PROC GLMPOWER requires the model statement where we get to specify our full model. We need to add the POWER statement with options (for this example) for alpha, number of observations, standard deviation, and power. I specified an alpha of 0.05 for the typical 95% confidence level. The design had 12 runs, so ntotal is 12. The standard deviation is 0.066 as we noted earlier, so that is the value that is entered on the STDDEV option. Finally, the power is set equal to a missing value which tells the procedure to solve for power. Unfortunately PROC GLMPOWER does not allow a noint option to truly fit the Scheffe model. This will become apparent on the results.

Because of the inherent singularity in the design matrix, the power for the main effects, X1, X2, and X3, cannot be calculated. The power for all the quadratic/cross-product terms is fairly low. We will explore why this is a bit later. Rather, I would like to get a power estimate for the main effects. This is where the prior post on analyzing a mixture experiment comes into play again. We can estimate a Scheffe mixture model by removing one of the main effects. I will start by removing the X3 term. All other aspects of the PROC GLMPOWER procedure will remain the same.

```
/* Mixture Model with X3 removed */
title "Mixture Model with X3 Effect Removed";
proc glmpower data=dsgn;
model ysim = x1 x2 x1*x2 x1*x3 x2*x3;
power
alpha = 0.05
ntotal=12
stddev=0.066
power=.;
run;
```

The results will now display the power for the X1 and X2 main effects along with the power estimates of the cross-product terms as before.

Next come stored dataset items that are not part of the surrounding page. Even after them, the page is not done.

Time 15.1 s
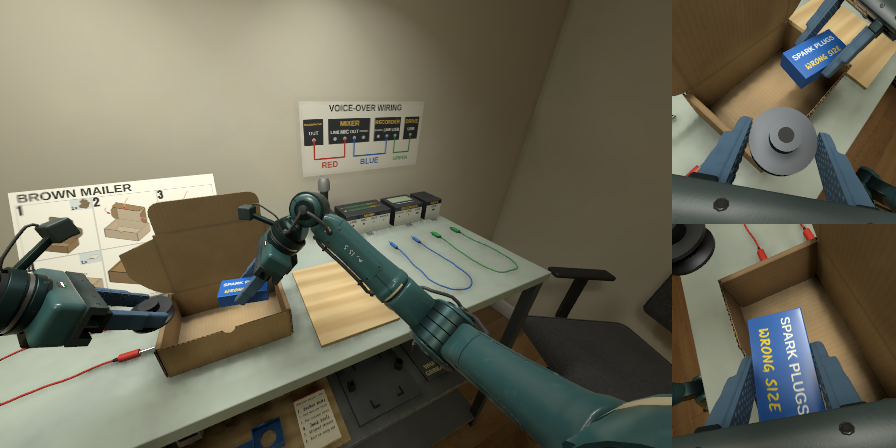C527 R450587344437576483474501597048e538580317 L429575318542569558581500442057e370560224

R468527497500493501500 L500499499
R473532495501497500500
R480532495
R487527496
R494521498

We can see that the power for X1 is very low, only 0.095. Why is this so low? The power for X2 is 0.27, which is quite a bit better, but still very low. And how can we determine the power for the X3 term?

The X3 power can be determined by repeating the same approach, but removing the X2 term (or X1) and putting X3 back into the model.

```
/* Mixture Model with X2 removed */
title "Mixture Model with X2 Effect Removed";
proc glmpower data=dsgn;
model ysim = x1 x3 x1*x2 x1*x3 x2*x3;
power
alpha = 0.05
ntotal=12
stddev=0.066
power=.;
run;
```

The results are the same as before, but with the X3 power displayed, which is 0.27, instead of the power for X2.

Now we can finally turn our attention to why the power is so low.Since we know what this model is, we can explore the low power. Certainly some of the low power is due to the multicollinearity found in the data, but there is more. The narrow range for the X1 component also causes some difficulties. Look at the plot of the YSim response and X1 with an overlaid linear regression line and the actual quadratic relationship that was used to generate the response.

The curves are certainly very different. However, X1 only ranges from 0 to 0.1. If we zoom in on just that portion of the X1 range we see a very different picture.

Over the range where the data will be collected the difference between the linear fit and the quadratic fit is almost indistinguishable. The model is not really able to distinguish between the line and a quadratic fit due to the very narrow range. For this reason it is important to have the ranges for your components be as wide as possible in order to magnify the differences between the different possible models.